Com a consolidação do futebol feminino, veio oficialmente a Copa do Mundo de Futebol Feminino, em 1991. A CBF assumiu o time oficialmente, mas a precariedade continuava. Sem uniforme e tempo para se preparar, a mulherada foi para a Copa “na raça”. Elane, zagueira, marcou o primeiro gol feminino em uma Copa do Mundo. Mesmo com todo esforço e dedicação, o Brasil perdeu logo na primeira fase.

Mas valeu a experiência. O time seguiu treinando, já de olho nas Olimpíadas de 1996, nos EUA. Era a estreia do Brasil na modalidade. A seleção ficou em quarto lugar e começava a dar sinais de evolução, inclusive para o reconhecimento do esporte.

Em 1999 (foto abaixo) a seleção fez bonito. Na Copa do Mundo, apesar de muitos obstáculos, a seleção jogou com garra, deu show e conquistou o terceiro lugar na edição americana. Sissi foi destaque, como uma das artilheiras do campeonato.

Em 2003, chegou aquela que fez a diferença no futebol brasileiro e mundial. Seis vezes eleita a melhor do mundo, ao lado de Messi, Cristiano Ronaldo e outras feras. Marta Vieira da Silva, alagoana de Dois Riachos, é recordista. Poucos são os futebolistas que conquistaram tantos títulos de forma consecutiva.

Marta levou o futebol feminino brasileiro para outro patamar. Conquistou o Pan em 2003, nos EUA; a prata na Olímpiada da Grécia, em 2004; ouro, de goleada, no Pan do Rio, em 2007; vice-campeão na Copa de 2007, na China (vale ressaltar que foram duas grandes conquistas internacionais, no mesmo ano). Em 2008, veio a prata, na Olimpíada de Pequim. Em 2009, o Santos conquistou a Libertadores, tendo Marta e Cristiane no elenco, sendo Cristiane a artilheira da competição, com 15 gols. As Sereias da Vila encheram o Brasil de orgulho e conquistaram também a Copa do Brasil no mesmo ano.

Em 2014, a seleção começa um trabalho mais sólido, sob o comando de Vadão, para se preparar para a Copa Feminina de 2015 e as Olimpíadas de 2016. Aqui, a Seleção Feminina já tinha conquistado a torcida brasileira. As meninas bateram um bolão e ganharam o Pan de 2015, no Canadá.

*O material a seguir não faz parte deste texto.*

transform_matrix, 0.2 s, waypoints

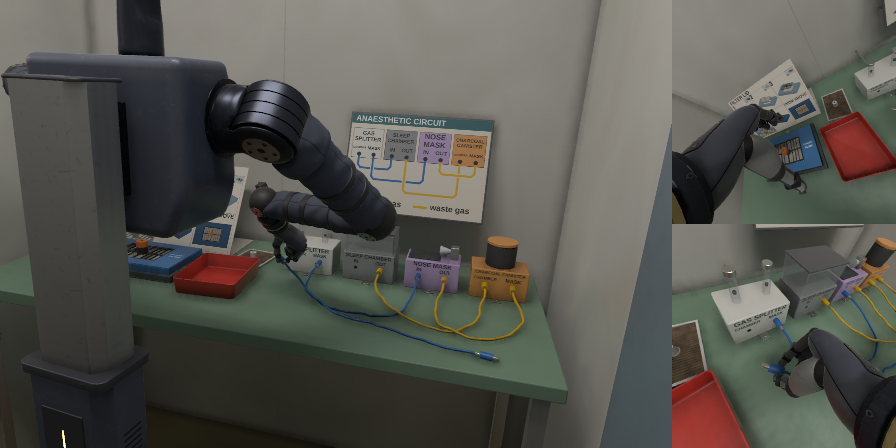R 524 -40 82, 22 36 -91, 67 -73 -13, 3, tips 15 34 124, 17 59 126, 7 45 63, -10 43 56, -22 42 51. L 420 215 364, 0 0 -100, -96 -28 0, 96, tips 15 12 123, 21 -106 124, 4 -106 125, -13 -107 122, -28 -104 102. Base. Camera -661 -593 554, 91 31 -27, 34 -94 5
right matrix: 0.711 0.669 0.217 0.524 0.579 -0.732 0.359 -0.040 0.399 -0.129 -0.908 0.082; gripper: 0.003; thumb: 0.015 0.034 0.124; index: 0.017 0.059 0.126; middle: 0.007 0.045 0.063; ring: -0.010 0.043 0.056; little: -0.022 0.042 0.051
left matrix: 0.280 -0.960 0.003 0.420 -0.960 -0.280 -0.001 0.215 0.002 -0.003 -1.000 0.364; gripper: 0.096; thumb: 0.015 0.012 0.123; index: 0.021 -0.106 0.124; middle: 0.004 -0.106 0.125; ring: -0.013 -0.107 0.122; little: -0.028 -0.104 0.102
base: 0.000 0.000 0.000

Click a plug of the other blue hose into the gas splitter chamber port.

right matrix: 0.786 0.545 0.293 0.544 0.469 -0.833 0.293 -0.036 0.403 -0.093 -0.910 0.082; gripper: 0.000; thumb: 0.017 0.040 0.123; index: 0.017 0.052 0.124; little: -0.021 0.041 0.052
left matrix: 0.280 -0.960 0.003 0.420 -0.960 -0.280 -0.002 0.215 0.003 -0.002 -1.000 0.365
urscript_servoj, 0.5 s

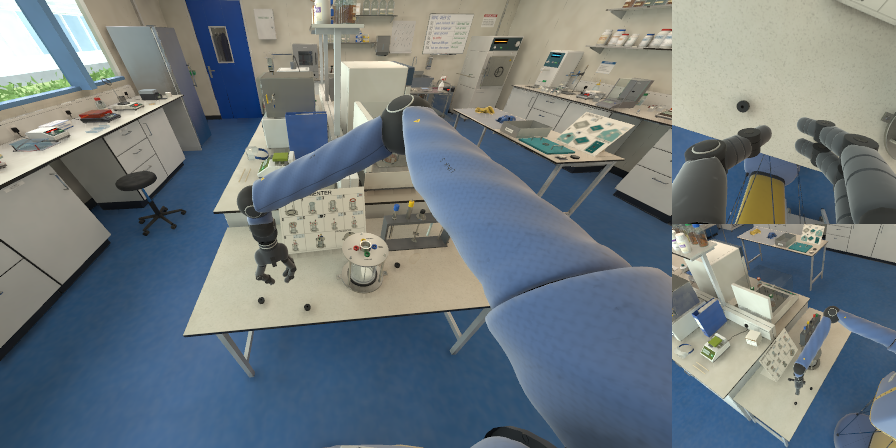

Em casa, na edição brasileira das Olimpíadas de 2016, mesmo tendo atuações excelentes, o Brasil caiu, frente ao olhar de uma torcida ávida pela vitória. A direção do time foi trocada e Emily foi a nova técnica da seleção.

O ano de 2019 marcou muitas conquistas para o futebol feminino. A CBF e CONMEBOL tornavam obrigatório que os clubes que quisessem disputar campeonatos masculinos, obrigatoriamente deveriam ter times femininos. Os clubes correm atrás para formar seus times e o futebol feminino ganhou seu espaço, inclusive nas mídias. A Globo transmitiu a Copa Feminina, pela primeira vez na história. Além das jogadoras ganharem espaço, as comentaristas e narradoras também chegaram para ficar. Segundo dados da FIFA, são mais de 30 milhões de mulheres jogando futebol no mundo.